Marina Bay, Singapore

I took Singapore’s subway, the MRT from my hostel in Chinatown to Bayfront. It let’s you out right inside the famous Marina Bay Sands hotel. Of course, I took the wrong exit though, and ended up across the street in the gardens.

I took the skywalk back across the street to the sands and was greeted by it’s expansive high-end shopping center complete with a canal through the middle of the bottom floor.

Everything in this part of town is architecturally stunning. Large window, lots of natural light and huge arching ceilings.

I walk around for a bit, getting lost in the expansive shopping center until I get hungry and look for the food court. It’s yet another hawker center, with very reasonable prices, especially considering Louis Vuitton is just a few steps away. I order pork satay. I’m not a huge fan of the peanut dipping sauce it comes with, but the meat is delicious.

The Entrance to the Food Court

From there, I go to the Art Science Museum. Definitely the most worth while ticket I bought. I got an all access student ticket for about $23.

The first exhibit is light and projection based and clearly targeted for kids. Butterflies and flowers dance over the floors and walls.

Deeper into the exhibit there are animal coloring sheets. Once you’re done, your animal appears, walking or flying around the floor. It works as an ecosystem… Aligators eat Birds who eat Lizards. If your animal eats enough prey, it multiplies. If you step on the animal, it splatters and dies. There was a create your own hopscotch course, and an absolutely stunning mirrored room where you walk through strings of LEDs programmed to simulate Cosmic events like super novas and gravity waves.
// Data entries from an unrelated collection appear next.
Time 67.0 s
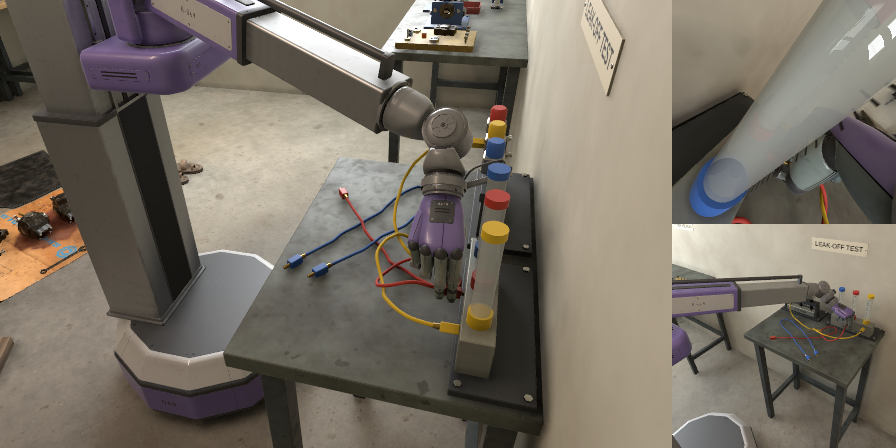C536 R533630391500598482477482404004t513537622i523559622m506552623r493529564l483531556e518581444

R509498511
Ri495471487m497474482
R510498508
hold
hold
It wasn’t clear which phenomenon I was seeing, but it was damn pretty.

Next up was a beautiful exhibit on Richard Feynman. I really enjoyed videos of his lectures. My electromagnetics teacher, Prof. Goldhar has been telling me to watch those for a while. I’ll probably get on that now.

Finally was an art exhibit on minimalism. I’m not a huge art person, I just don’t really understand it, but there were some cool pieces including a maze made of sheets of colored celophane and a motorized sand circle that drew perfectly spaced lines only to erase them 30 seconds later.
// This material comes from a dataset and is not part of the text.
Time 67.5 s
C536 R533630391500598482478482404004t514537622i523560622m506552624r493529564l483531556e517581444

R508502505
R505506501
The building itself is also gorgeous, I thought it looked like a flower, but according to a plaque, it’s also designed to look like Buddha’s hand. It clearly blends in with the rest of central Singapore’s utopian architecture.

After the art museum I went to the dome gardens In Singapore’s Gardens by the Bay. The flower dome and the cloud forest were full of stunning natural beauty and blessedly air-conditioned. I took way too many flower pictures to put here, but enjoy a selection in the “Flowers by the Bay” post.
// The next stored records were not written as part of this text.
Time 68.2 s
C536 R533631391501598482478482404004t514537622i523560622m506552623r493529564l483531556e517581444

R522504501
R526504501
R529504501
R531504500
Hungry again, I try to find the hawker center. On my way I run into a dozen otters, eating fish in the bay and scurrying across the road into the gardens. A few steps later, two huge blue tongued lizards amble down the road like they’re on an afternoon stroll. There was something jarring about seeing wildlife so confidently coexisting. In this place, that is so pristine and built to run so efficiently for humans, I had forgotten about the animals, but they seemed to be doing just fine.

Finally arriving at the food court, I order sugar cane juice with lemon, and fried dumplings. Pro tip: freshly cooked food is hot! Also, you’re not supposed to shove a dumpling into your mouth all at once. But it smelled so good and I was starving, so can you really blame me?

By this point, the sun is starting to set, so I wander into the gardens to find a good spot to watch the tree light show. The gardens are as beautiful as everything else here, and I take my time finding the tree grotto. I’m about 45 minutes early for the light show, but the place is starting to fill up with people, so I stake out a spot and read my book while I wait.

The day gets cooler as the sun sets, and the light show was beautiful. It gave me goosebumps.

In that moment Singapore really did feel like Disney World the way people had told me it would.